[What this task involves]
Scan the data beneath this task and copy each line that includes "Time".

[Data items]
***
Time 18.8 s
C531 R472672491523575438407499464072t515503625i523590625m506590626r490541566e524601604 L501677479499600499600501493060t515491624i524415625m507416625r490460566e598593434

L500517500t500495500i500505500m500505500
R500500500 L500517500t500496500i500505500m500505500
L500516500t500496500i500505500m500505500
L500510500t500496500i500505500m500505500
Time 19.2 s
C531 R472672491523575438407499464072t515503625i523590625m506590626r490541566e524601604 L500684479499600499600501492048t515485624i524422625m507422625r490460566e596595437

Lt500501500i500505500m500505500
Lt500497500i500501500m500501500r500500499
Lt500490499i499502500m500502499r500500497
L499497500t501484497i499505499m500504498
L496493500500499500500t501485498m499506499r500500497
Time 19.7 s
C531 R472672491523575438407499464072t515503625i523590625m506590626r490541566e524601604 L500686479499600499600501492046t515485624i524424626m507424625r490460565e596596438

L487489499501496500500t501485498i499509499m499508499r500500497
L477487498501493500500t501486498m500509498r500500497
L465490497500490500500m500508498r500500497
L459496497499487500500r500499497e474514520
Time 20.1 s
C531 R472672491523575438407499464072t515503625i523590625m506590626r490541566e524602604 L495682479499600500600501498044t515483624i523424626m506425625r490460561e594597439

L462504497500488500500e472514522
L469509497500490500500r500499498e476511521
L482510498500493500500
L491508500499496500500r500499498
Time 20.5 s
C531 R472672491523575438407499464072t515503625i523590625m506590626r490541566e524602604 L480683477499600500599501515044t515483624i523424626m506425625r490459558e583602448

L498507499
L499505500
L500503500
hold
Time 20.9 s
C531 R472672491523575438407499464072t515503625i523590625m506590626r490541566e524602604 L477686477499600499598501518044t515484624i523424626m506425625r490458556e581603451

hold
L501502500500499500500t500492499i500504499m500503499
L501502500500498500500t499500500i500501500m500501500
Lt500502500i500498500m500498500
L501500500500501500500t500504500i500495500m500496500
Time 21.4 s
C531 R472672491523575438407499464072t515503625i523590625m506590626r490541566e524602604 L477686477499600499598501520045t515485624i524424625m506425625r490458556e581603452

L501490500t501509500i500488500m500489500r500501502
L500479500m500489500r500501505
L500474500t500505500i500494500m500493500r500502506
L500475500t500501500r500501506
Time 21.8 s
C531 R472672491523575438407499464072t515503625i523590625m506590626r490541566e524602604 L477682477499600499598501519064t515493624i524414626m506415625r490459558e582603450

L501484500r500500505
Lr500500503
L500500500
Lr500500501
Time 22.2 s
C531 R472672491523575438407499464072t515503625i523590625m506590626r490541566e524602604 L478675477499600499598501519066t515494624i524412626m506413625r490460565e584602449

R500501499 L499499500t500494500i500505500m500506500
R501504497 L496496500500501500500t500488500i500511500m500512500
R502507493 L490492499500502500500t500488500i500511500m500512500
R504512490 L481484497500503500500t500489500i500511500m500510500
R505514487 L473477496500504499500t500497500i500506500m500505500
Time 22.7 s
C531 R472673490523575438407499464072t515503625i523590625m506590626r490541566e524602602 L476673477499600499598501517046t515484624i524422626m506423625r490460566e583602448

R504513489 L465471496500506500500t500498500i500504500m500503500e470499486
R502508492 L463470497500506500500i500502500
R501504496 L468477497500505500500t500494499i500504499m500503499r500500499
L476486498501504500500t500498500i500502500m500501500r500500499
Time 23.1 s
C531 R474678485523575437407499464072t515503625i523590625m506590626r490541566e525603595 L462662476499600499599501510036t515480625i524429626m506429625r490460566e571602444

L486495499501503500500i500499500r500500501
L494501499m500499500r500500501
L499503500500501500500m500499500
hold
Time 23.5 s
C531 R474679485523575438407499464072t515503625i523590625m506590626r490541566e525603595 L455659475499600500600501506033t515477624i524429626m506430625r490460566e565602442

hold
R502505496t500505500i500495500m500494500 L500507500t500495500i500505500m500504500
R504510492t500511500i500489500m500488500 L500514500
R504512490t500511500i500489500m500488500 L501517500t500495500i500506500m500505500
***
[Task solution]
Time 18.8 s
Time 19.2 s
Time 19.7 s
Time 20.1 s
Time 20.5 s
Time 20.9 s
Time 21.4 s
Time 21.8 s
Time 22.2 s
Time 22.7 s
Time 23.1 s
Time 23.5 s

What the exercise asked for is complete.